When GPE was started one of the intentions was to develop ways to create flexible user interfaces that work on small screens, in portrait and landscape mode as well like on large PC screens. The situation now is even more complex - we have PDAs, web pads, UMPCs, cellphones and several less common devices all providing different displays with different constraints for user interfaces. We even have several software environments applications run in such as Gnome, GPE and Maemo. If we want to run some application on multiple devices with very different screen sizes or in multiple software environments we currently end up in bloated code which is hard to maintain or in forks / branches that are usually not maintained in the same way like the upstream software.

An example: GPE-Contacts on three different devices:

1. PC with Gnome environment


2. Handheld device running GPE


3. Nokia 770 with Maemo

 

In this application the Gnome/GTK or Hildon UI selection is a build time switch while multiple screen geometries are handled by the application itself at runtime.

So what can we do to make it easier to provide software for GPE, Maemo, Gnome and similar platforms with all their different constraints?

Even looking different and targeting different devices the user interfaces share some common elements. A selection from toolbars, menus and containers are used on all these environments but their look, order or configuration is different. The Hildon API on top of GTK contains some good ideas to set up the basic application window layout: You create a HildonWindow object and add toolbar(s) and menu to it. The implementation of HildonWindow decides where to place these and how they are configured.
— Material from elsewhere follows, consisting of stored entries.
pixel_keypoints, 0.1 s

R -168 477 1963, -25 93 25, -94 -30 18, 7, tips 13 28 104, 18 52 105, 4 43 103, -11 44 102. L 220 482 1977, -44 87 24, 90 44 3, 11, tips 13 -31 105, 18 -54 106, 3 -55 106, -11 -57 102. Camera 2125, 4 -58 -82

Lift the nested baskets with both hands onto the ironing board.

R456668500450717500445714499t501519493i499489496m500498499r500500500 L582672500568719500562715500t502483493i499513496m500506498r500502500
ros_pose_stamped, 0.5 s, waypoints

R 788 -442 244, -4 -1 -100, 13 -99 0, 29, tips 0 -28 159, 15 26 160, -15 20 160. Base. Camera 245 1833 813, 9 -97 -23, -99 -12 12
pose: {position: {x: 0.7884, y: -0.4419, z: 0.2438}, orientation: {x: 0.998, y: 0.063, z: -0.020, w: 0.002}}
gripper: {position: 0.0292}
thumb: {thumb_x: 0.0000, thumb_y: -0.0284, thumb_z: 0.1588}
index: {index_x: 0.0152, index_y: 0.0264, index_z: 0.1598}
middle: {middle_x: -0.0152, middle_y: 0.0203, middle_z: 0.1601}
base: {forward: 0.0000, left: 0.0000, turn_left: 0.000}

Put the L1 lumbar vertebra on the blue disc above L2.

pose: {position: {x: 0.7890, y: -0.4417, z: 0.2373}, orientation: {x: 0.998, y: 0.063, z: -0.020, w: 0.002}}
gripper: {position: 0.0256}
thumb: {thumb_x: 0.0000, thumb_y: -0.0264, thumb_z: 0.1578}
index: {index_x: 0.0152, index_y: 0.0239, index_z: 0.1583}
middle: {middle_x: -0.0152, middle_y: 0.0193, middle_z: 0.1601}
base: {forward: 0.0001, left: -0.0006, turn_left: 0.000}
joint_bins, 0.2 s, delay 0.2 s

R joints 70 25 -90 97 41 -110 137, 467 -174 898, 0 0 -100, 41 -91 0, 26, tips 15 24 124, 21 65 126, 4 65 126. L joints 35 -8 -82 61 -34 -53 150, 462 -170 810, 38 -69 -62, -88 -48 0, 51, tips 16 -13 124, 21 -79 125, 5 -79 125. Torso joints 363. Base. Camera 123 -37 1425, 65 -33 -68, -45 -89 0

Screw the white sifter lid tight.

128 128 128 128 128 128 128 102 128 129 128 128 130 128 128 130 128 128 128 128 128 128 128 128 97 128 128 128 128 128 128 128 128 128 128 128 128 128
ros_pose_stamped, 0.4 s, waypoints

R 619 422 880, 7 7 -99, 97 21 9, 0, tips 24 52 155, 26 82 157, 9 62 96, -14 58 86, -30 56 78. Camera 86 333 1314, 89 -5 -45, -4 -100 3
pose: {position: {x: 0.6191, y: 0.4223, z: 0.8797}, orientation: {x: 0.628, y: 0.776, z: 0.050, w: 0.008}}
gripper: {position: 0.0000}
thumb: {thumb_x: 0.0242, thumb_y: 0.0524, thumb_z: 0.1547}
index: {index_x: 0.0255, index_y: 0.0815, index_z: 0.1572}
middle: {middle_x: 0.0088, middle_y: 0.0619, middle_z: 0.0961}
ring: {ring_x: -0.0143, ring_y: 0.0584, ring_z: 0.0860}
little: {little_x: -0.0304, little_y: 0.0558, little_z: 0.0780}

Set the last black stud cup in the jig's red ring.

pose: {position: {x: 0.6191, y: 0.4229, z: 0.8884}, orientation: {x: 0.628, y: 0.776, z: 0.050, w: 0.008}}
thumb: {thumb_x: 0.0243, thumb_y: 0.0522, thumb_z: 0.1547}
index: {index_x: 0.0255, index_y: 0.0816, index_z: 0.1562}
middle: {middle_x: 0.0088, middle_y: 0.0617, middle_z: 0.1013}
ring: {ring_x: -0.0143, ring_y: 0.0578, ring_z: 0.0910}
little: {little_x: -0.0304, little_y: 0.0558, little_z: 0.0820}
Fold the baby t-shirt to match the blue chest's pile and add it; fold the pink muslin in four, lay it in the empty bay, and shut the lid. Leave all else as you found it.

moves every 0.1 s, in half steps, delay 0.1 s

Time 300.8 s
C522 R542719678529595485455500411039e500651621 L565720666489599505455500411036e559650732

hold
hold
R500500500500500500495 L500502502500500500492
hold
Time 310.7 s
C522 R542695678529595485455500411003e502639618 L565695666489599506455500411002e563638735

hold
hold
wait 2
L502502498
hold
The current Hildon API is quite simple and contains a few functions to add particular widgets:

void hildon_window_set_menu (HildonWindow *self, GtkMenu *menu);
void hildon_window_add_toolbar (HildonWindow *self, GtkToolbar *toolbar);
void hildon_window_add_with_scrollbar (HildonWindow *self, GtkWidget *child);

The Hildon implementation of this API is a simple object, but it could be done as an abstract interface with multiple platform specific implementations. These will take care about the correct packing and displaying of some user interface objects. This means that we use the same API to add menus, toolbars and maybe some other components to the user interface using different implementations of this API on different devices.

This makes the design of the basic window layout much easier for the application developers and ensures a consistent look. Of course there is usually much more to do to make applications work with various screen geometries, but for the layout of the remaining user interface components it is possible to write a set of tools to make it easier for the application developers to do the window layout. Some functions to determine geometry parameters such as screen size, display resolution or screen orientation can be used to create geometry-aware user interfaces. Some kind “intelligent” container that changes the packing of its contents depending on the display geometry would be an interesting challenge as well.

We can not create a framework to create applications for arbitary devices, but we can take a hand of the developers and give them tools to create easy to scale applications which are useful on multiple devices and easy to port to new platforms.